During the last five months of his life, though doubts and fears occasionally crossed his mind, the light of God's countenance was never long withheld from him; and the last days of his earthly pilgrimage were full of confident hope and lively joy. "I am not afraid to die," said he to Mr. Shepherd, "for I am sure that God loves me, and will save me." "How can you expect that? for God cannot but punish sinners." "Yes," replied Dudi-dudi, "but God gave His Son to die for sinners, and I believe in Jesus Christ." "The Sunday before he died," wrote Mr. King, "I went to him early in the morning. Before I could speak, he said with a calm and cheerful countenance, 'I am not afraid to die now, though I have often been afraid; but I will wait patiently and bear the pain till God is pleased to take my soul, which is now light and joyful; for God is loving to me.' I said to him, 'fear not, believe in Jesus; pray to Him, and resign thy soul into His hands.

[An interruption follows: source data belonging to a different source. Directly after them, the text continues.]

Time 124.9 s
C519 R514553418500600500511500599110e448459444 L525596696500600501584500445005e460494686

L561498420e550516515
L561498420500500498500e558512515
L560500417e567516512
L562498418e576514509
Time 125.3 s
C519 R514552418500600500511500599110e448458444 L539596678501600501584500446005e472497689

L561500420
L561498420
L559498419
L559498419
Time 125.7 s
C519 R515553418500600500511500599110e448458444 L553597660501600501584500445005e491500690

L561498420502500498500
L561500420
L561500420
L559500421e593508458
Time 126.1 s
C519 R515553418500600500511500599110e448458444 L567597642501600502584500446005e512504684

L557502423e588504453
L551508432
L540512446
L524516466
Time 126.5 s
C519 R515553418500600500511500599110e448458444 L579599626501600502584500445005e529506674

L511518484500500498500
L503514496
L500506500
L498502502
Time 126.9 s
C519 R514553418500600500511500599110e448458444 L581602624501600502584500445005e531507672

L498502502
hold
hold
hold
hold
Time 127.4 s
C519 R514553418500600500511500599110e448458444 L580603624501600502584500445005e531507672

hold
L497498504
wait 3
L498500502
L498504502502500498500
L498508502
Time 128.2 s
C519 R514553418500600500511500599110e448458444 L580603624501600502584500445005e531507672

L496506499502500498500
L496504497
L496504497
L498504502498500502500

He will receive it.' Ho said, 'Last night, through pain of body, I forgot to pray before I fell asleep, and when I woke my heart began inquiring, '"Where is Jesus Christ? where is Jesus Christ, who died for me? Then my soul rejoiced and praised God, and prayed Him to forgive me my sin and forgetfulness. I shall soon be in heaven.' "In this happy state he continued, his heart, as he expressed it, "leaping for joy," when any one came to talk to him of heavenly things, till, on the 14th of August, 1827, his spirit departed to be with Christ, leaving Mr. King to rejoice with humble thankfulness at this the first-fruits of his unwearied labours.